The outer WHERE emp1.nums < 4 keeps only the top three rows per department.

SELECT *
FROM (
  SELECT deptno
    , ename
    , sal
    , ROW_NUMBER() OVER (PARTITION BY deptno ORDER BY sal DESC) AS nums
  FROM emp
) emp1
WHERE emp1.nums < 4;

Result:

+------------+------------+------------+------------+
| deptno     | ename      | sal        | nums       |
+------------+------------+------------+------------+
| 10         | KING       | 5000.0     | 1          |
| 10         | CLARK      | 2450.0     | 2          |
| 10         | MILLER     | 1300.0     | 3          |
| 20         | SCOTT      | 3000.0     | 1          |
| 20         | FORD       | 3000.0     | 2          |
| 20         | JONES      | 2975.0     | 3          |
| 30         | BLAKE      | 2850.0     | 1          |
| 30         | ALLEN      | 1600.0     | 2          |
| 30         | TURNER     | 1500.0     | 3          |
+------------+------------+------------+------------+

ORDER BY must be followed by LIMIT N when used at the top level of a query. In this example, ORDER BY appears inside a window function's OVER clause, so no LIMIT is required.

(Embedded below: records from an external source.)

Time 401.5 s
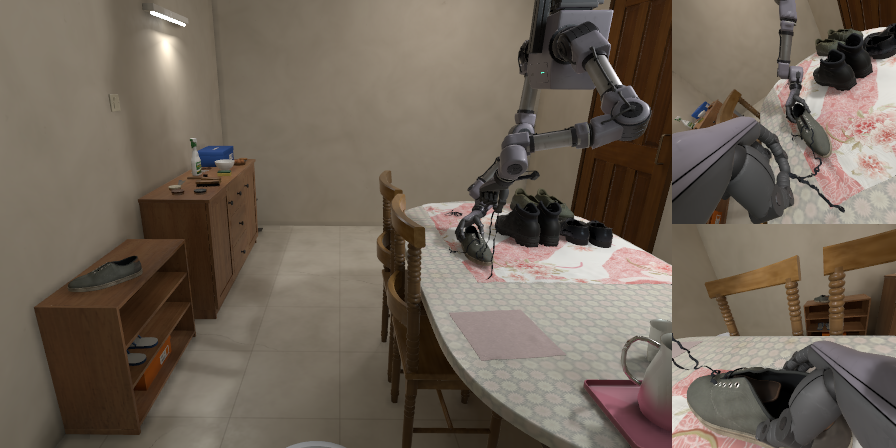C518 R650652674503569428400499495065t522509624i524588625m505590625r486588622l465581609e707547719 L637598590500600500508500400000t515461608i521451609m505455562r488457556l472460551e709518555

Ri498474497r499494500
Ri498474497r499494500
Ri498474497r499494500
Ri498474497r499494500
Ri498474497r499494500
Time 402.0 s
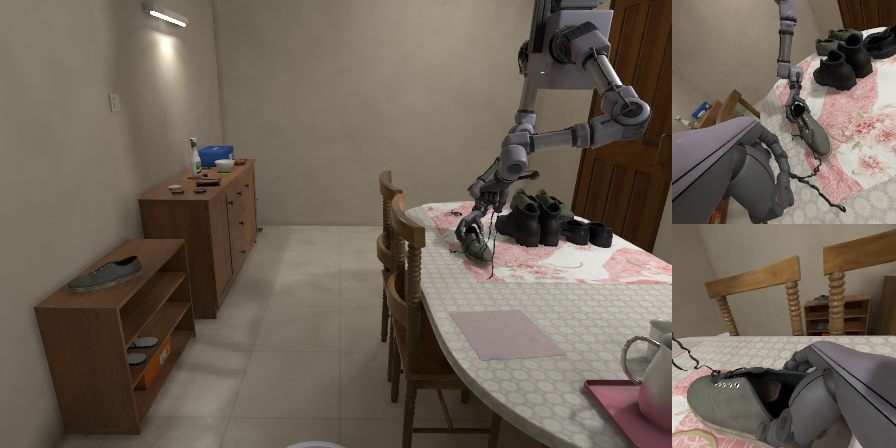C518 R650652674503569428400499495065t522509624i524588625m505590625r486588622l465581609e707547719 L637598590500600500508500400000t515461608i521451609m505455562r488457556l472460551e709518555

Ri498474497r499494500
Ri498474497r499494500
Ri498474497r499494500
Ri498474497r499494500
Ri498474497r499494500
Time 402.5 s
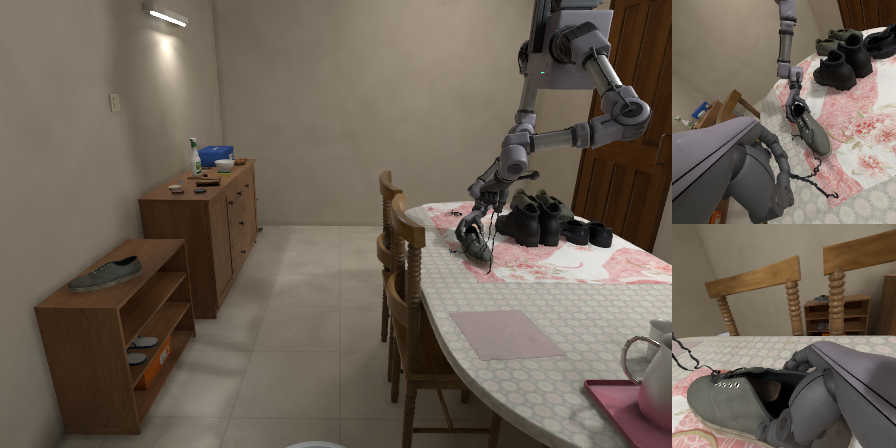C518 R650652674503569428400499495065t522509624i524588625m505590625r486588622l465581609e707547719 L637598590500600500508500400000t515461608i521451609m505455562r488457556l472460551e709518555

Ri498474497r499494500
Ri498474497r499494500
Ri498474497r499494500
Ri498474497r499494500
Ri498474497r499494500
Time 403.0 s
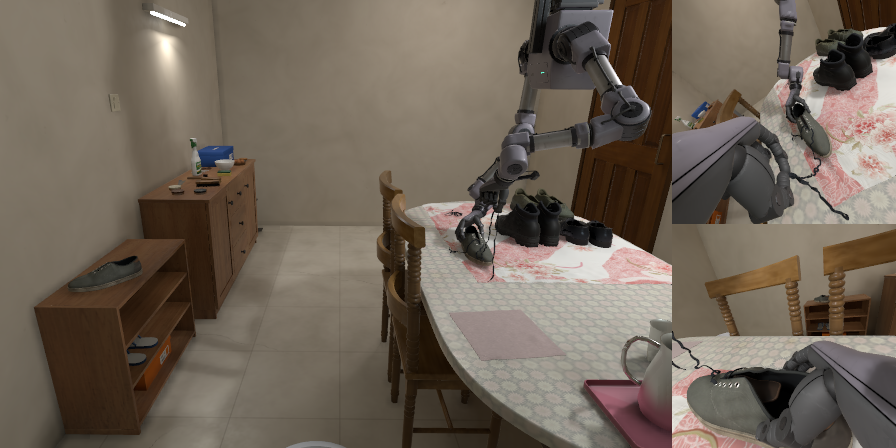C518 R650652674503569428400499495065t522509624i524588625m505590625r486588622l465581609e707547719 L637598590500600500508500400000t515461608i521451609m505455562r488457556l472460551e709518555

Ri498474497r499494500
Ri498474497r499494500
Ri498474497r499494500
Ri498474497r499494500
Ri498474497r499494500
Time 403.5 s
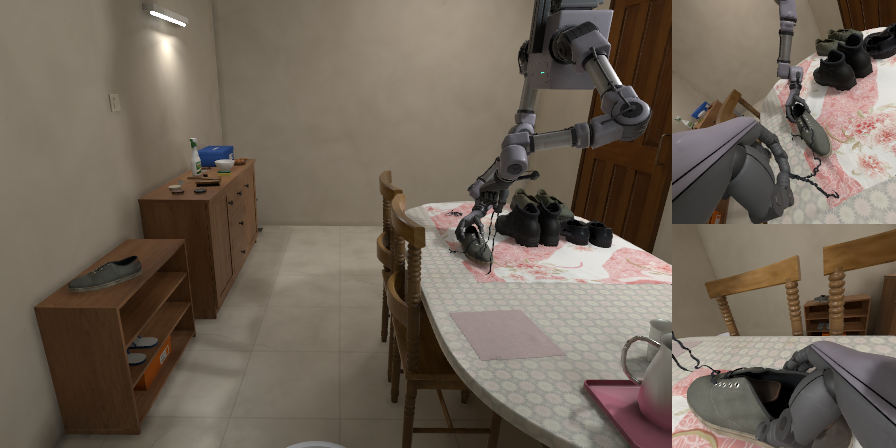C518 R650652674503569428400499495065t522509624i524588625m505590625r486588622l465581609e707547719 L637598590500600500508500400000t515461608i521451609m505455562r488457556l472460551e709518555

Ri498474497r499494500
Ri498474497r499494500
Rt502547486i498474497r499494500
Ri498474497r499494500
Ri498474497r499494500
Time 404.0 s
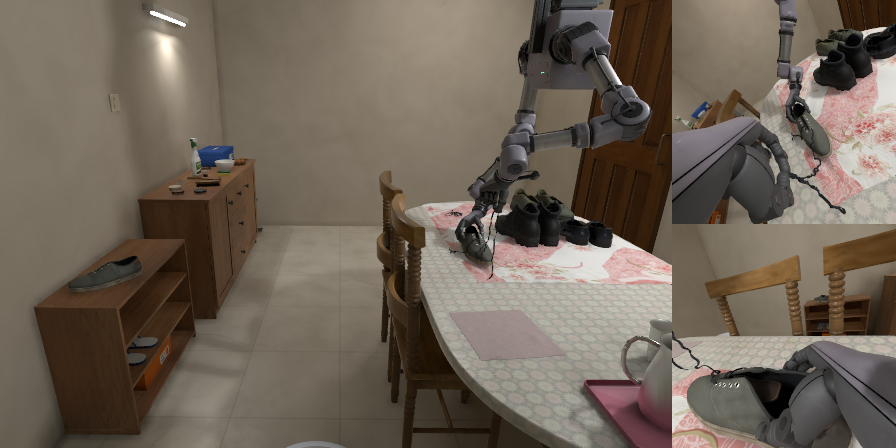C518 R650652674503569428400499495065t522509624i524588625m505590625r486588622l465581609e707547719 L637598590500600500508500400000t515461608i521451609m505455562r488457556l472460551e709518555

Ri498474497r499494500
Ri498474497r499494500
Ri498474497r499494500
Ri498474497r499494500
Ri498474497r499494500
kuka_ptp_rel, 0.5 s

Example 7: Query employee count and clerk proportion per department

CASE WHEN inside SUM converts a condition to a numeric value (1 for clerks, 0 for others). Dividing the sum by COUNT(empno) gives the proportion.

SELECT deptno
    , COUNT(empno) AS cnt
    , ROUND(SUM(CASE
      WHEN job = 'CLERK' THEN 1
      ELSE 0
    END) / COUNT(empno), 2) AS rate
FROM `EMP`
GROUP BY deptno;

Result:

+------------+------------+------------+
| deptno     | cnt        | rate       |
+------------+------------+------------+
| 20         | 5          | 0.4        |
| 30         | 6          | 0.17       |
| 10         | 3          | 0.33       |
+------------+------------+------------+

MaxCompute SQL constraints

The following constraints apply to MaxCompute SQL. Understanding them before writing queries prevents common errors.

Clause or feature	Constraint
`GROUP BY`	The SELECT list can include only aggregate functions and columns in the `GROUP BY` clause.
`ORDER BY`	Must be followed by `LIMIT N` when used at the top level of a query.
SELECT expression	Does not support subqueries. Rewrite as a JOIN clause.
`JOIN`	Does not support Cartesian products. Use MAPJOIN as an alternative.
`UNION ALL`	Must be used with subqueries.
`IN` / `NOT IN` subquery	Can reference only one column and return up to 1,000 rows. For larger result sets, use a JOIN clause.